Freya Pratty Williams

Freya Pratty Williams: learn how papers shape their international news coverage

Related project

In June 2019, the MediaLab Campus project awarded internship grants to ten female students and five male students studying journalism in schools across Europe and the Mediterranean and looking to undertake an internship in a foreign media outlet over the summer. Freya Pratty Williams, student at Sciences-Po Paris, in France, is interning at Daily Star in Beirut, Lebanon, in July / August 2019.

"The Medialab Campus scholarship has allowed me to spend two months in Beirut working at The Daily Star - a daily newspaper covering Lebanese current affairs and culture. I've been working on the Lebanon desk, writing features articles. I've written about a diverse range of subjects - from architecture to cliff diving and from ultra-running to virtual reality. My favourite piece was about Lebanon's bee population, exploring how the native bees are struggling to compete with an influx of bees from abroad, which are being brought to the country for their superior honey production levels.

The project meant I could travel to different parts of the country to interview beekeepers, visiting small villages I wouldn't have encountered as a tourist to the country. The story was also a great lesson in juggling two different opinions in an article - the beekeepers really didn't agree with each other! Through my other articles I've been able to travel to towns and cities across the country: Tripoli in the North, to Tyre in the South, to the Cedar forests and to the Bekaa valley.

Writing these articles has given me a wealth of experience in finding sources, interviewing people, fact checking and perfecting my written style. It's also been great to work with the paper's editors, who've provided valuable feedback on my work, and to work alongside other journalists, getting to see how they find stories and pursue investigations. Throughout my two months, I've also helped work on the paper's foreign desk, compiling articles about world events by using information from news agencies. This was useful because it helped me learn how papers shape their international news coverage to be regionally angled.

 

Image
Freya Pratty Williams

 

I also wrote an article about Idlib in Syria for the foreign desk, covering the three-day ceasefire there in August. I found sources in the province on Twitter and was able to speak to doctors and residents, as well as the Head of the Syrian Civil Defence- the 'White Helmets'. This was a great lesson in covering fast moving events- during the writing of the article the ceasefire was declared and then called off again, meaning I had to adapt my angle continually.
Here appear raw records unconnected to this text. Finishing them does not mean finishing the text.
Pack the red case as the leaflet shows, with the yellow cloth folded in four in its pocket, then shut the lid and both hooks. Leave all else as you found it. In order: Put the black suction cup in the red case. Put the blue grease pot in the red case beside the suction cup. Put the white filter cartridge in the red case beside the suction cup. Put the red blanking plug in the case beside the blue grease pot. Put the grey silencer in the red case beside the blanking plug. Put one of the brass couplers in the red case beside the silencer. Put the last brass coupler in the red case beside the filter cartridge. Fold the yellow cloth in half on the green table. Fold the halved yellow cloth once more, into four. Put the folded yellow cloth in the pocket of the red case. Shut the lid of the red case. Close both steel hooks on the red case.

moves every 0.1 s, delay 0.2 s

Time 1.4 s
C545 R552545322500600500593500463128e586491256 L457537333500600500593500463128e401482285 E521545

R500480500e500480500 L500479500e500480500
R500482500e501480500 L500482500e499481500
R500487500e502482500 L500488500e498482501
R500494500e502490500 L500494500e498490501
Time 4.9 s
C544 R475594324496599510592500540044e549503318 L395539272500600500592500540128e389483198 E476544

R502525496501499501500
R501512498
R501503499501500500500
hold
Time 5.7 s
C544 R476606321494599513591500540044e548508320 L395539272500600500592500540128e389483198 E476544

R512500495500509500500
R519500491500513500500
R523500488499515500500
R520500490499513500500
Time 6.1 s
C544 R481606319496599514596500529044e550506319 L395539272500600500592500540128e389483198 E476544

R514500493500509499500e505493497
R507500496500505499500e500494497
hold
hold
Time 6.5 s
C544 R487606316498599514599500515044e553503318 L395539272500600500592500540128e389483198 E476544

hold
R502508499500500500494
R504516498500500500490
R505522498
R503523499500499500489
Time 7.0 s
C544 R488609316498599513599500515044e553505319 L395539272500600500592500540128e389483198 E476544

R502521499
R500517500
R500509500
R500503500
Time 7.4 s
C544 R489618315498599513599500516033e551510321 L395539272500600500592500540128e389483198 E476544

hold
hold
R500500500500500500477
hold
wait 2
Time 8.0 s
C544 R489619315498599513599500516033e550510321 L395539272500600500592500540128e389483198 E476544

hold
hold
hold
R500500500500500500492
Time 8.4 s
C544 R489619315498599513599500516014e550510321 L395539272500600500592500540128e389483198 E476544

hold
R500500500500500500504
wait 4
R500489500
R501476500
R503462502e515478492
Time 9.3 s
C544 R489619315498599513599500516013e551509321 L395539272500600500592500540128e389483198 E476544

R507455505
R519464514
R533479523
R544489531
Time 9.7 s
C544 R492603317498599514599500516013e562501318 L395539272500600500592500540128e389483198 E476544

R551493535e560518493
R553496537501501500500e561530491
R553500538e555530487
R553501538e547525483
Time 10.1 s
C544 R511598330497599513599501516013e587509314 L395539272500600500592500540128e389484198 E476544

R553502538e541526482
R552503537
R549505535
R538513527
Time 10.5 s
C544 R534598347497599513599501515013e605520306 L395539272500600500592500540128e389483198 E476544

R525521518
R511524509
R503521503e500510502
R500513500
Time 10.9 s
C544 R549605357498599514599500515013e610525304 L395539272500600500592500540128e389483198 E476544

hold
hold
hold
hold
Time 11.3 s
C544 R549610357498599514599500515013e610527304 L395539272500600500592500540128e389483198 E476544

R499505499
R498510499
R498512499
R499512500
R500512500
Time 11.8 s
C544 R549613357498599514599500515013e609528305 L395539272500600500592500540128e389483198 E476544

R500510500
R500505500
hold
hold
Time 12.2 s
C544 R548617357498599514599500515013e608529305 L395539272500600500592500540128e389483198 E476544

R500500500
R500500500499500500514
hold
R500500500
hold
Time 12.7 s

It's been an interesting two months to be in Lebanon for, with key political events happening frequently. Learning about the country from people living here has dwarfed the understanding I got from textbooks before I got here, and it's taught me to question the information we get projected to us from abroad. I've learnt a huge amount about what it's like to work as a journalist, including lots of practices which I foresee looking back on throughout my career as guidance. I am extremely grateful for the scholarship for enabling me to do this, I would have struggled to make these steps without it."